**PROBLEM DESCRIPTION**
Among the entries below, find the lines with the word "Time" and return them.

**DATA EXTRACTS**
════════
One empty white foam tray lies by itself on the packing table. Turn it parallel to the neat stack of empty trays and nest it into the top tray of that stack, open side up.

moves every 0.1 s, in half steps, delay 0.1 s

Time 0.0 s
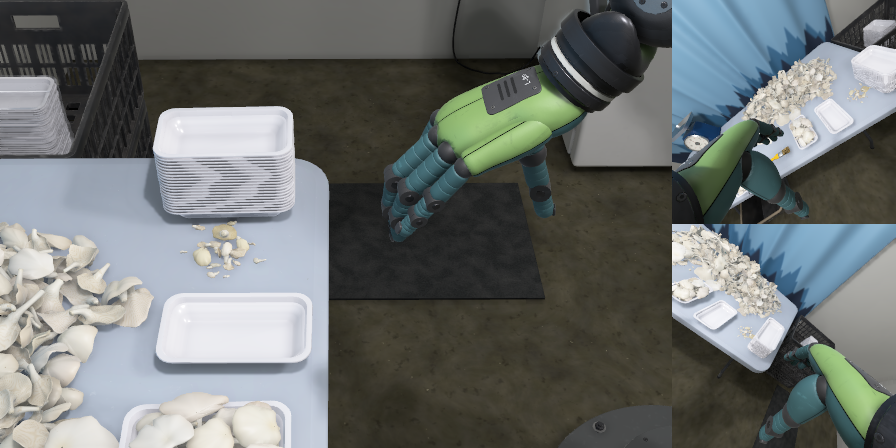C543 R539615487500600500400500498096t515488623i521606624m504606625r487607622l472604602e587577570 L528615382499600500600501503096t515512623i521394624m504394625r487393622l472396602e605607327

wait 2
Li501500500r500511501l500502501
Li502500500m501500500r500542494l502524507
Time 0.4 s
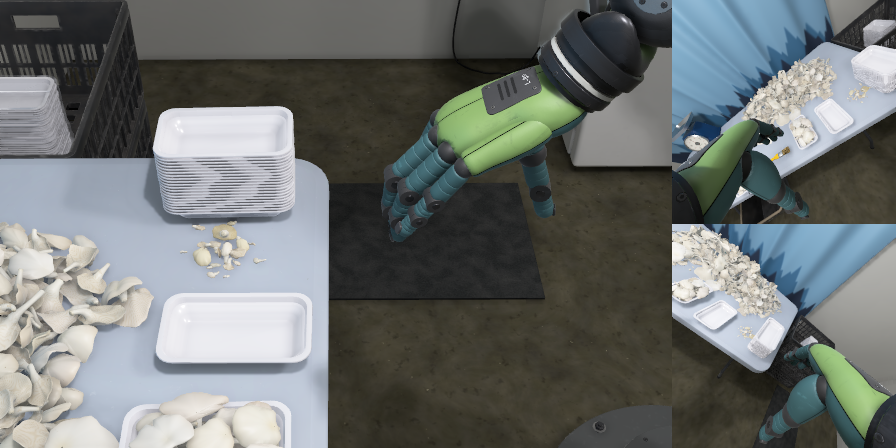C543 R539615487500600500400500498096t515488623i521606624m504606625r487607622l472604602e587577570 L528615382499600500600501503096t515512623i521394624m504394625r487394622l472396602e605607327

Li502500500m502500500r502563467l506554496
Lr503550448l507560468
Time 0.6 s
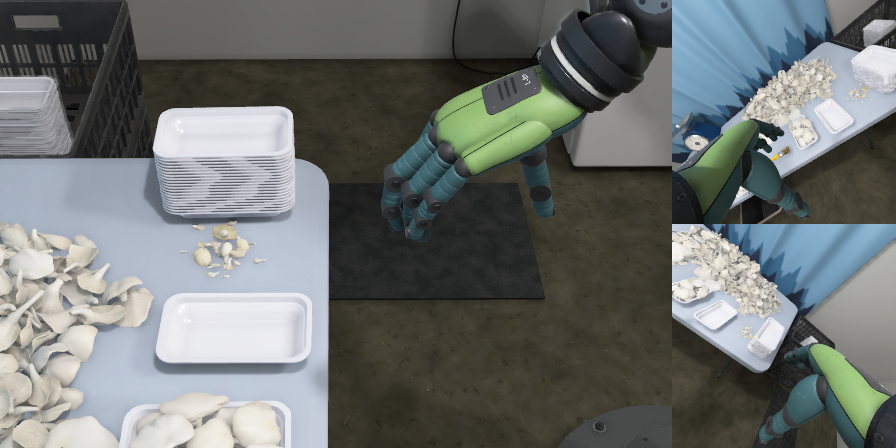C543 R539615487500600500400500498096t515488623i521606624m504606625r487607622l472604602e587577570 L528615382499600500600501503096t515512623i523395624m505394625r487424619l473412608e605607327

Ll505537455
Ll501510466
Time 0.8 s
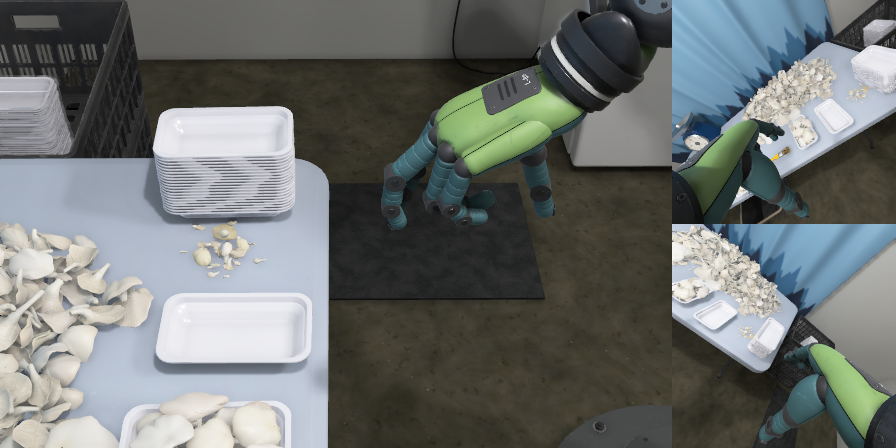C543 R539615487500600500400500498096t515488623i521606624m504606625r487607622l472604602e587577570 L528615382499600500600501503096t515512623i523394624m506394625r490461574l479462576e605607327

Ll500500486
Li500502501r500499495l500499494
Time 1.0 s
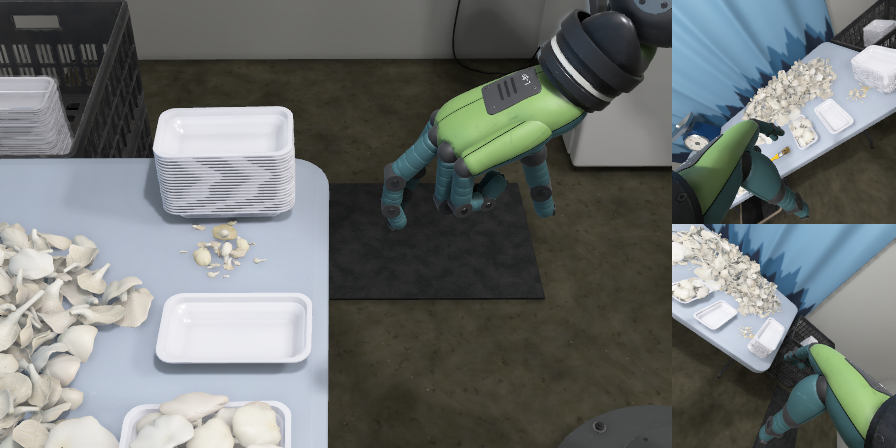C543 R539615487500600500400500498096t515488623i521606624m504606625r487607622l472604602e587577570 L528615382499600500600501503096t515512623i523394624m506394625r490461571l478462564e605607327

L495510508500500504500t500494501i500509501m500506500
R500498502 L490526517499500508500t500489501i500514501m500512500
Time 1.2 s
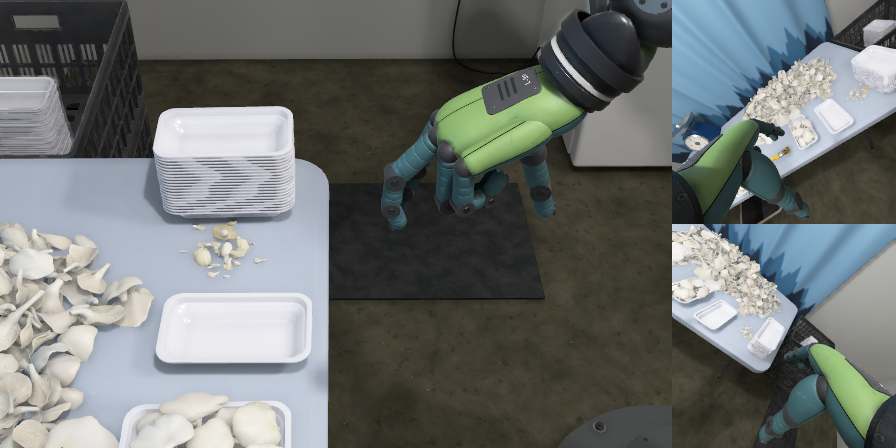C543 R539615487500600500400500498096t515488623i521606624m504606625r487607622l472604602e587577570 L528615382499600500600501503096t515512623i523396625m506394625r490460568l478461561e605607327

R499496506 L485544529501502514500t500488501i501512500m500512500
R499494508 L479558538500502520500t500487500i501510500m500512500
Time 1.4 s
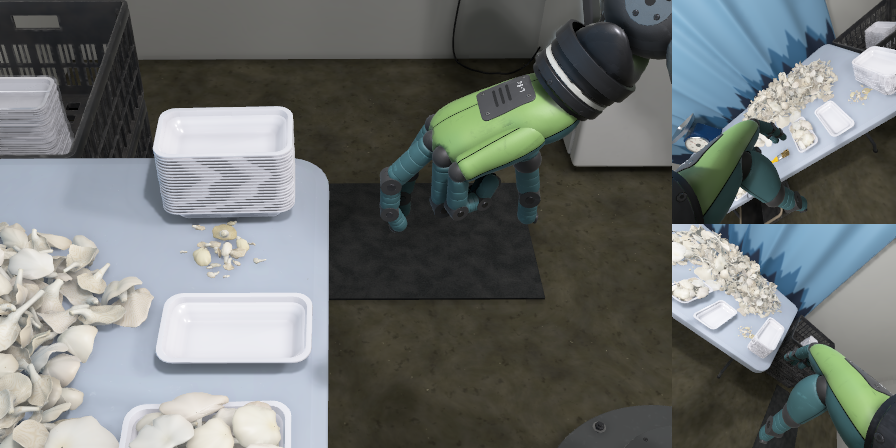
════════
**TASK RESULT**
Time 0.0 s
Time 0.4 s
Time 0.6 s
Time 0.8 s
Time 1.0 s
Time 1.2 s
Time 1.4 s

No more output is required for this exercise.